I am on Day 55 of my yarn ban. I had been doing so well. I had only purchased yarn twice, one time to finish a project, and another time for a customer request. I had seen so much yarn I wanted to buy and resisted each and every time. Until…
I guess I can’t call it a “moment” of weakness, since it was more like this: I saw the yarn sitting on the clearance shelf. I realized that it was the exact yarn I had previously purchased and used for a project that ended in disaster a couple of months ago (my first disaster ever, detailed in this post). I had been so sad to throw away the used up yarn, sad because I had purchased it from a different store on clearance and had no hope of ever finding it again. Then, here I was, standing face to face with the same yarn, on clearance again, waiting to be purchased.

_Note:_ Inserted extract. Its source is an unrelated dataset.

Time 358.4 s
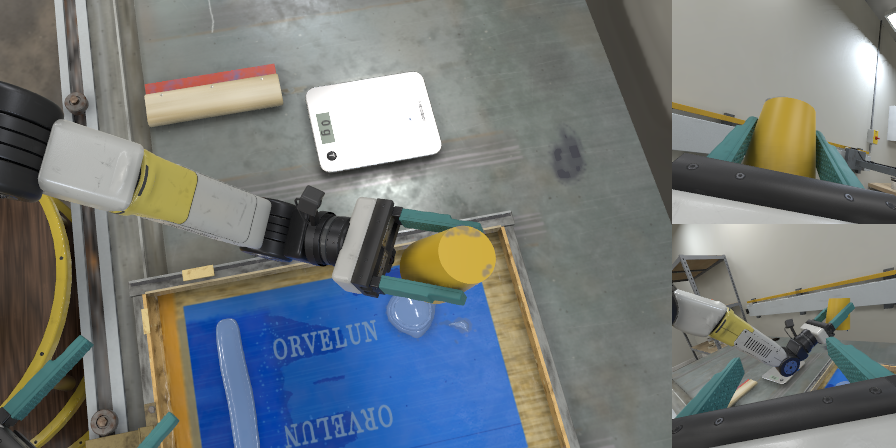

Eight skeins sat huddled on the shelf–forlorn, forgotten. All of them had bright red clearance tags smeared across the fronts of their labels, a badge of shame. I reached down and picked up one skein. Determined not to buy this yarn, I placed it back with the others. I turned to walk away, but I just couldn’t; it was destiny that I was finding this yarn again.
I NEEDED this yarn.
I had to prove that I could remake this project the right way and here was the same yarn I needed in order to accomplish that. I looked around to make sure no one was watching, as if the “Yarn Ban Police” were waiting around the corner to come arrest me as soon as they saw me pick up the yarn with the intention of purchasing (“Ma’am, you have the right to remain silent. Any wool you have in your possession can and will be used against you in a court of law…”). I reached down and picked up all eight skeins. I turned over the label to see how much yardage was in each one, realizing that I only truly needed four. I put back the other four skeins and swiftly walked away, not wanting to totally abandon all self-control. I clutched these precious four skeins to myself, not wanting to let go.
So what if it broke the rules of my self-imposed yarn ban? So what if I already had other projects in progress needing my attention? So what if I didn’t really have a place to stash this new yarn? My emotional and mental well-being depended on rescuing these four skeins of yarn. Seriously! Honestly!
And anyway, this yarn is “technically” not illegal, since it is “technically” for finishing a project previously started (even though the first one was “technically” thrown away), so “technically” it doesn’t violate my yarn ban. Right? RIGHT?!?
As punishment, the yarn sits in the corner now.
I am also a Michaels event coordinator and fellow knitter. It is so hard tho walk by the yarn when those red stickers are screaming at you. They even call out your name – don’t they? You did the right thing,girl!